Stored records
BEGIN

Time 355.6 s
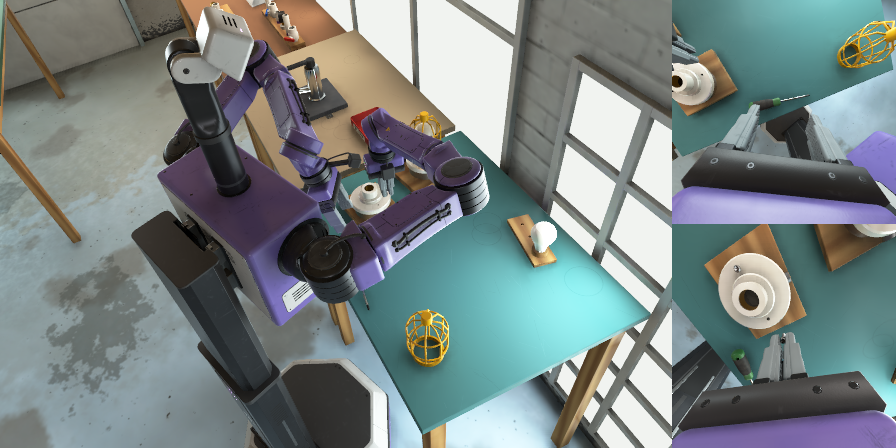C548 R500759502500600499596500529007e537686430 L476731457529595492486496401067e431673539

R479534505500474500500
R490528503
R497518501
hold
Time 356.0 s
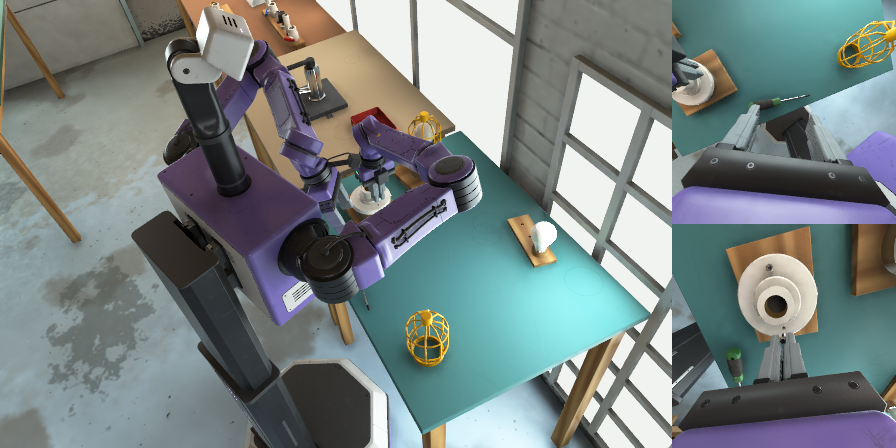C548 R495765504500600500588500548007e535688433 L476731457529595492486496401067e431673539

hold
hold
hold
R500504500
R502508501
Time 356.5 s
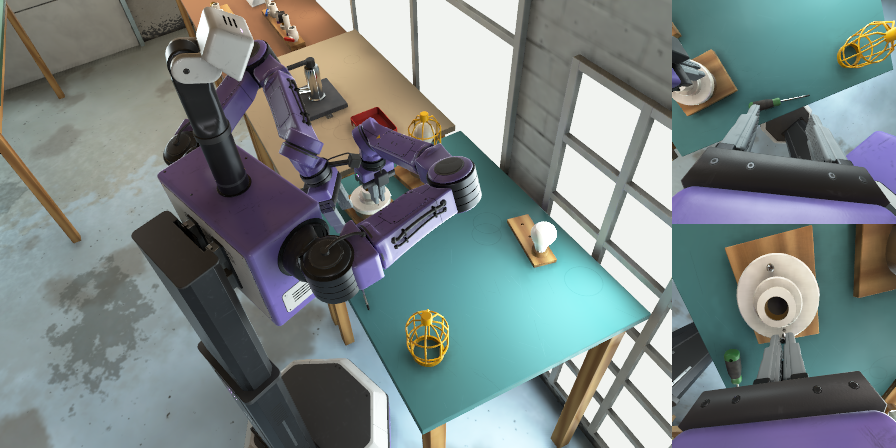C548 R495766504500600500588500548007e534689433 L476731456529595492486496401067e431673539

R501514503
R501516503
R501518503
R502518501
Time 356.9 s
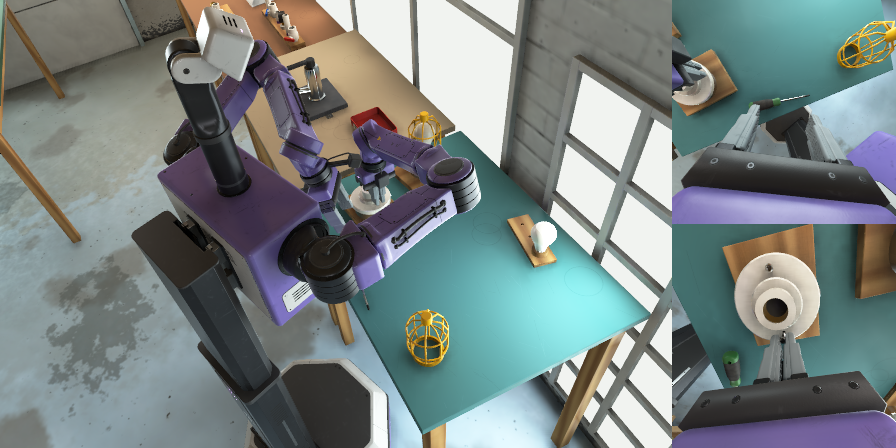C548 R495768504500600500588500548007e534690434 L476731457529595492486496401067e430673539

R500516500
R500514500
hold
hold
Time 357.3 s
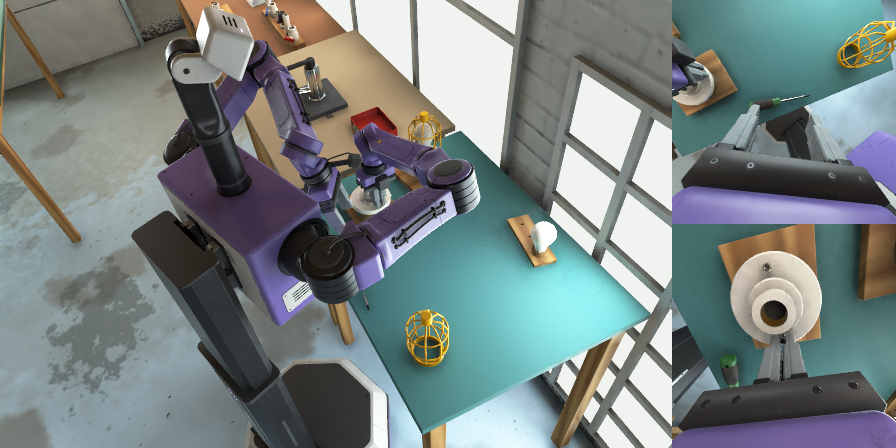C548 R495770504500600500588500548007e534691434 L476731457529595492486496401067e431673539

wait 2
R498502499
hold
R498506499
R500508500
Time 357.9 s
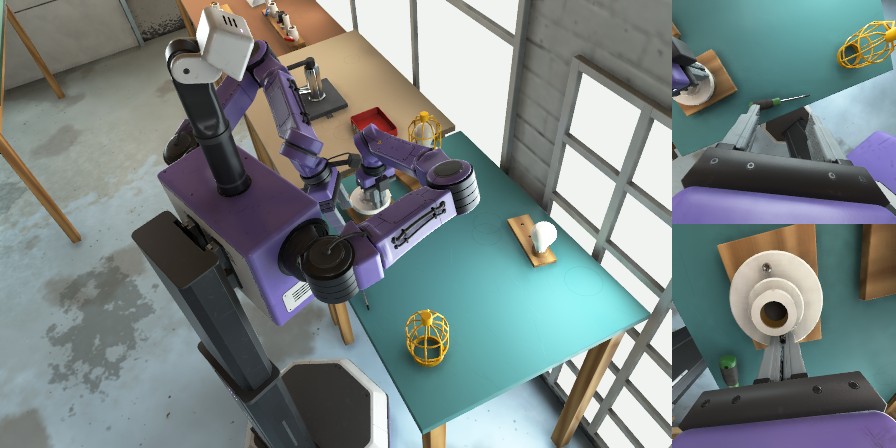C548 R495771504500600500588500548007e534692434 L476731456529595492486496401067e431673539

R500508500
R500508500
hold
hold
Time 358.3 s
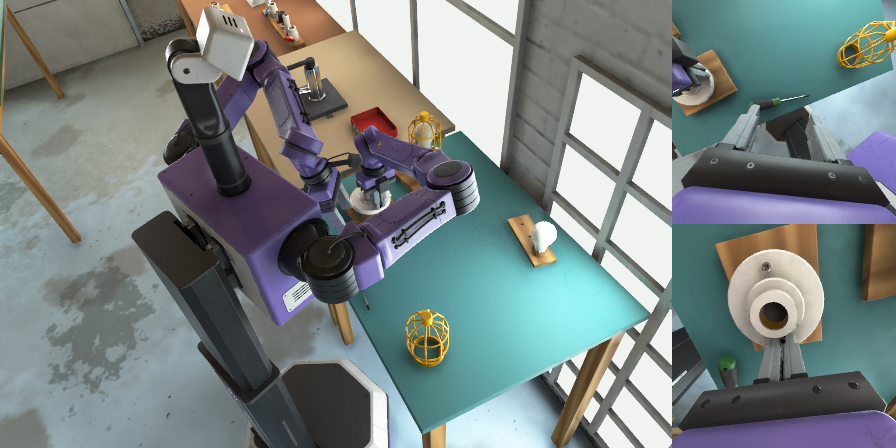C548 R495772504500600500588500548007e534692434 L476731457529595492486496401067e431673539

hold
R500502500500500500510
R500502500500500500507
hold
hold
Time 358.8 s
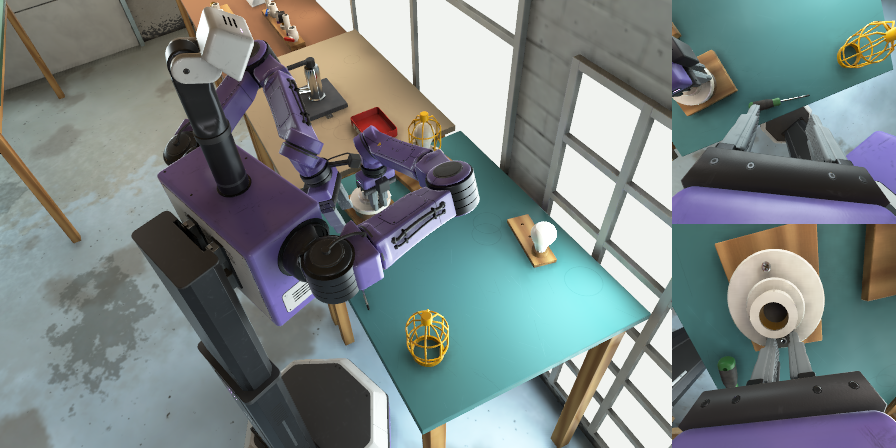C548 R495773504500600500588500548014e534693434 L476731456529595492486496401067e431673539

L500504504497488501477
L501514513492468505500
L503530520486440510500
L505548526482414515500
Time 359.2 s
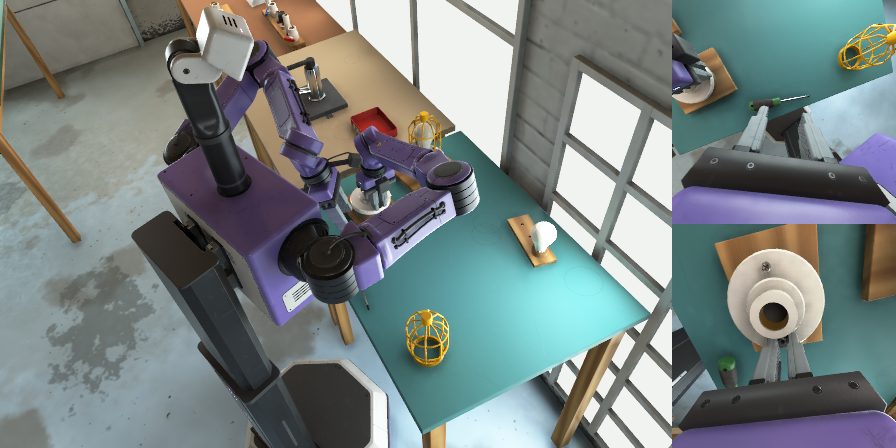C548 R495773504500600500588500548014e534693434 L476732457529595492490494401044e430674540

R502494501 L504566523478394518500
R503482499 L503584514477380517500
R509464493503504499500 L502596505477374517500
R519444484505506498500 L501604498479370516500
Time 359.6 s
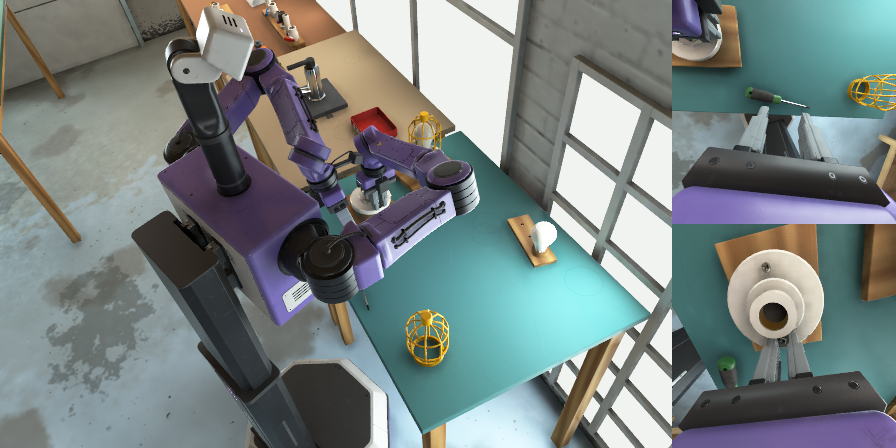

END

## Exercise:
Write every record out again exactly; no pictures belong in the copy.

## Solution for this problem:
Time 355.6 s
C548 R500759502500600499596500529007e537686430 L476731457529595492486496401067e431673539

R479534505500474500500
R490528503
R497518501
hold
Time 356.0 s
C548 R495765504500600500588500548007e535688433 L476731457529595492486496401067e431673539

hold
hold
hold
R500504500
R502508501
Time 356.5 s
C548 R495766504500600500588500548007e534689433 L476731456529595492486496401067e431673539

R501514503
R501516503
R501518503
R502518501
Time 356.9 s
C548 R495768504500600500588500548007e534690434 L476731457529595492486496401067e430673539

R500516500
R500514500
hold
hold
Time 357.3 s
C548 R495770504500600500588500548007e534691434 L476731457529595492486496401067e431673539

wait 2
R498502499
hold
R498506499
R500508500
Time 357.9 s
C548 R495771504500600500588500548007e534692434 L476731456529595492486496401067e431673539

R500508500
R500508500
hold
hold
Time 358.3 s
C548 R495772504500600500588500548007e534692434 L476731457529595492486496401067e431673539

hold
R500502500500500500510
R500502500500500500507
hold
hold
Time 358.8 s
C548 R495773504500600500588500548014e534693434 L476731456529595492486496401067e431673539

L500504504497488501477
L501514513492468505500
L503530520486440510500
L505548526482414515500
Time 359.2 s
C548 R495773504500600500588500548014e534693434 L476732457529595492490494401044e430674540

R502494501 L504566523478394518500
R503482499 L503584514477380517500
R509464493503504499500 L502596505477374517500
R519444484505506498500 L501604498479370516500
Time 359.6 s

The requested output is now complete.